The name of the town is derived from "deira" ("monastery/church" in Syriac) and "Luqa" ("Luke" in Syriac), and thus Deraluk translates to "monastery or church of Saint Luke".[4]

History

In 1920, Deraluk was settled by Assyrians of the Baz clan after their expulsion from the region of Hakkari in Turkey.[4] It was named after a ruined monastery of Saint Luke in the vicinity.[4] Prior to the Simele massacre in 1933, Deraluk was inhabited by 130 Assyrians, many of whom were forced to flee the violence and settled along the River Khabur in Syria.[4]

Deraluk was made a mujamma (collective town) by the Iraqi government in 1978 and settled by displaced Assyrians from Nerwa and Rekan along the Iraq–Turkey border.[4] Forty-five houses were constructed for the thirty households that came from Qārō, five households from Lower Nerwa, five households from Derigni, and five households from Wela.[4] In the following year, a church of Mar Khnana was constructed.[4]

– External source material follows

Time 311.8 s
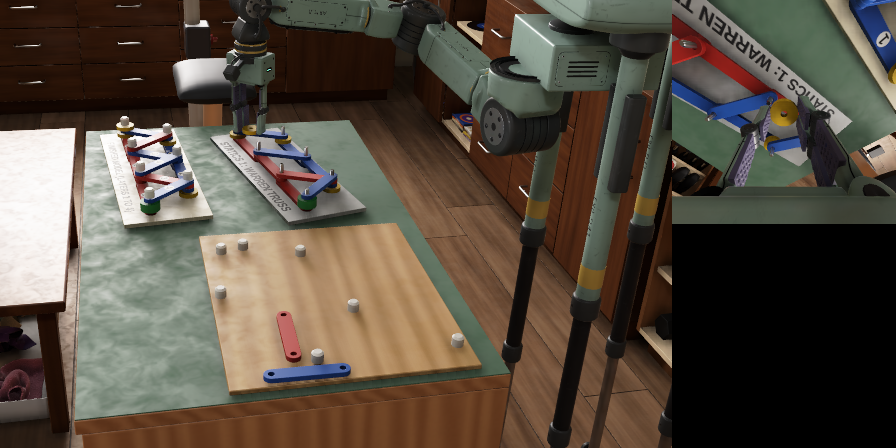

It was used as a mujamma again in 1987–1988 during the Anfal campaign.[6] At Deraluk, Kurdistan Democratic Party guerrillas seized documents pertaining to the use of biological and chemical weapons by the Iraqi Armed Forces during the Iran-Iraq War in January 1988.[7]

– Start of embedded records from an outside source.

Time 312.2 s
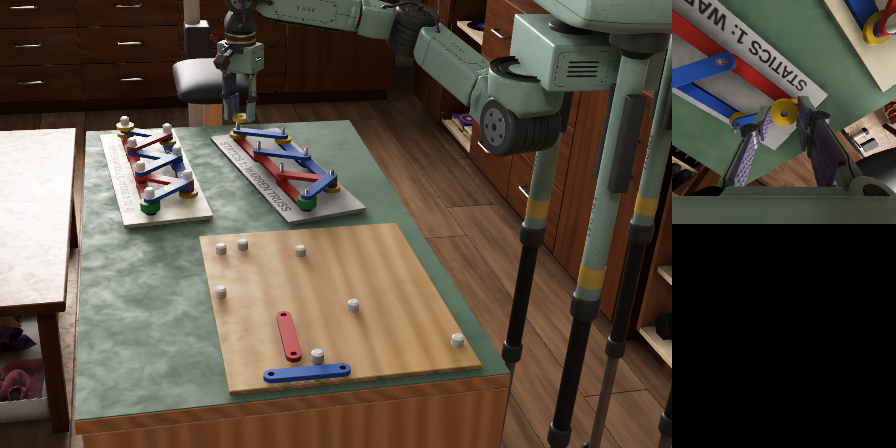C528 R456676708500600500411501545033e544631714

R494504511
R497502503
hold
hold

On 5 December 2011, amidst the 2011 Duhok riots, alcohol shops were targeted by rioters and four were set alight and two others were ransacked.[8] In 2012, an estimated 525 Assyrians inhabited Deraluk.[9] Humanitarian aid was delivered to 72 displaced families from Mosul and the Nineveh Plains by the Assyrian Aid Society in January 2015.[10] As of 2023, approximately 100 Assyrians, comprising 40 families, all adherents of the Assyrian Church of the East, reside in Deraluk.[11]